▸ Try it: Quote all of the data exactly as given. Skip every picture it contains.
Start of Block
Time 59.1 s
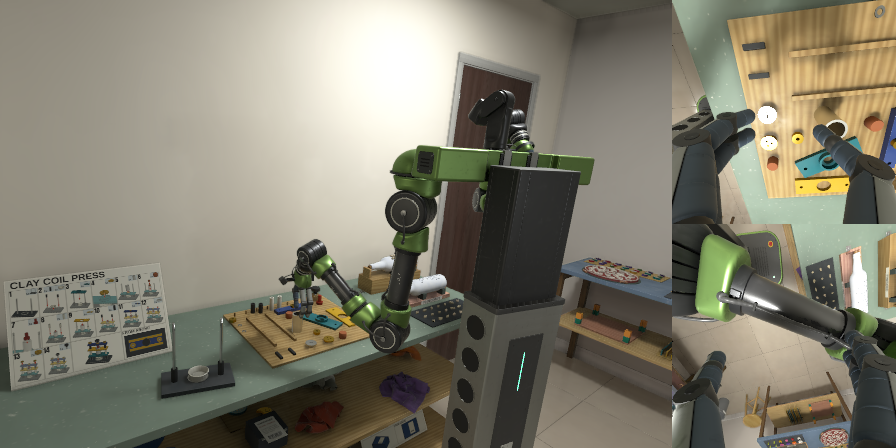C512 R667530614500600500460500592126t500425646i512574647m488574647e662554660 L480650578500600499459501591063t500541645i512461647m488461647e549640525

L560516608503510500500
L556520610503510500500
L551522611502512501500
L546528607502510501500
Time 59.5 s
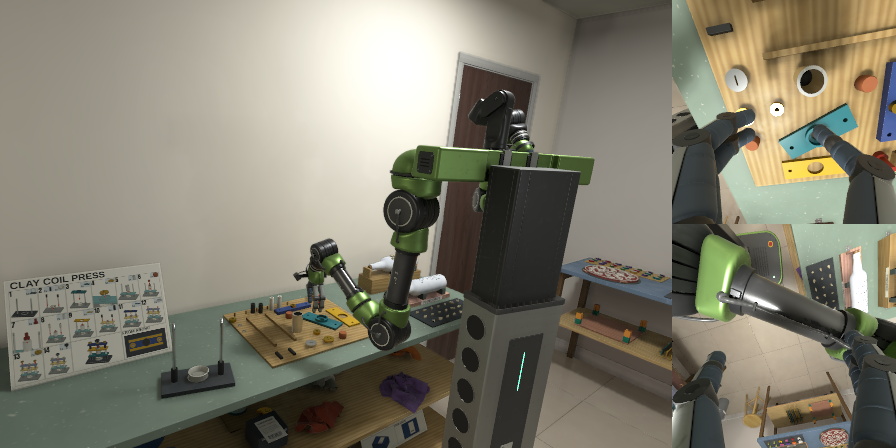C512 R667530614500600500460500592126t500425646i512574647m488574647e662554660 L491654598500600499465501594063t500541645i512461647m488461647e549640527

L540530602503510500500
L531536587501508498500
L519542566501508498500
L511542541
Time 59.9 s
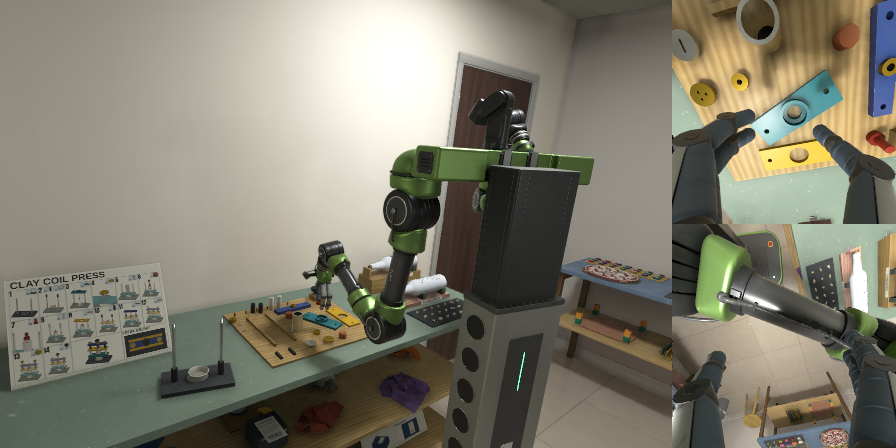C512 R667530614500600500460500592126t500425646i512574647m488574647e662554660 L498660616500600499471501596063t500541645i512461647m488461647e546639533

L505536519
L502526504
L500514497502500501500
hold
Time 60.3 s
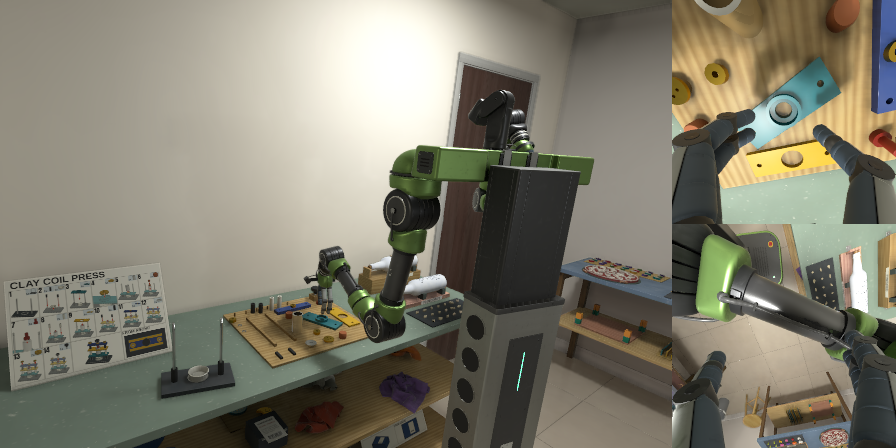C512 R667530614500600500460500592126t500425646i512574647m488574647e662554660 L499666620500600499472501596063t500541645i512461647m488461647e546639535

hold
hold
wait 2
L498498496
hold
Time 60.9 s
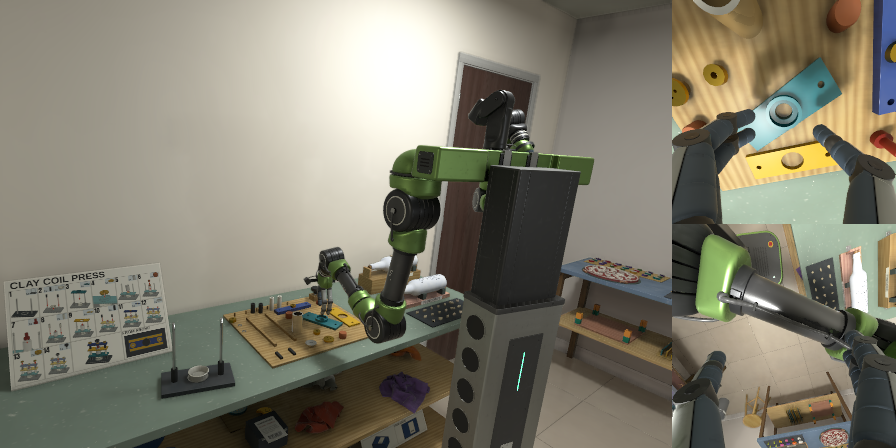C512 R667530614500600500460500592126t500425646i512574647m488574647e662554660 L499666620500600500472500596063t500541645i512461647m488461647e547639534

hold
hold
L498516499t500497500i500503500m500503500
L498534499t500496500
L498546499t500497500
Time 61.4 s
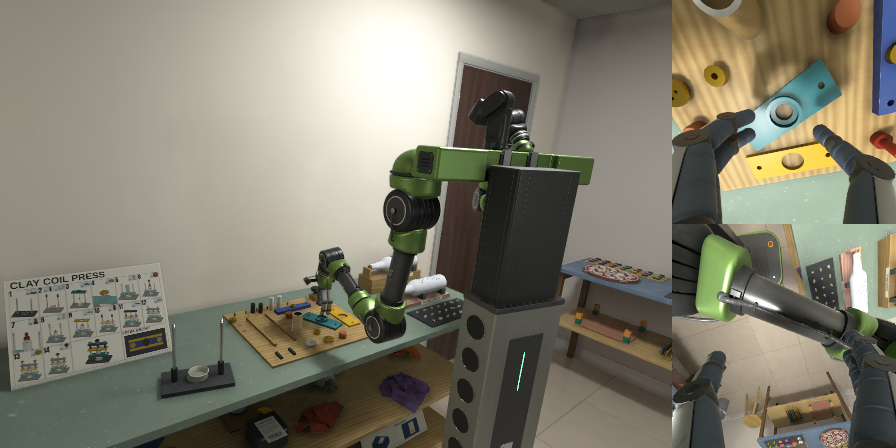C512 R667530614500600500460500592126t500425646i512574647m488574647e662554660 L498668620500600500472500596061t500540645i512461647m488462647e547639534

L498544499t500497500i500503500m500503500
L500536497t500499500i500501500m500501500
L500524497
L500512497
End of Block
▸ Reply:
Time 59.1 s
C512 R667530614500600500460500592126t500425646i512574647m488574647e662554660 L480650578500600499459501591063t500541645i512461647m488461647e549640525

L560516608503510500500
L556520610503510500500
L551522611502512501500
L546528607502510501500
Time 59.5 s
C512 R667530614500600500460500592126t500425646i512574647m488574647e662554660 L491654598500600499465501594063t500541645i512461647m488461647e549640527

L540530602503510500500
L531536587501508498500
L519542566501508498500
L511542541
Time 59.9 s
C512 R667530614500600500460500592126t500425646i512574647m488574647e662554660 L498660616500600499471501596063t500541645i512461647m488461647e546639533

L505536519
L502526504
L500514497502500501500
hold
Time 60.3 s
C512 R667530614500600500460500592126t500425646i512574647m488574647e662554660 L499666620500600499472501596063t500541645i512461647m488461647e546639535

hold
hold
wait 2
L498498496
hold
Time 60.9 s
C512 R667530614500600500460500592126t500425646i512574647m488574647e662554660 L499666620500600500472500596063t500541645i512461647m488461647e547639534

hold
hold
L498516499t500497500i500503500m500503500
L498534499t500496500
L498546499t500497500
Time 61.4 s
C512 R667530614500600500460500592126t500425646i512574647m488574647e662554660 L498668620500600500472500596061t500540645i512461647m488462647e547639534

L498544499t500497500i500503500m500503500
L500536497t500499500i500501500m500501500
L500524497
L500512497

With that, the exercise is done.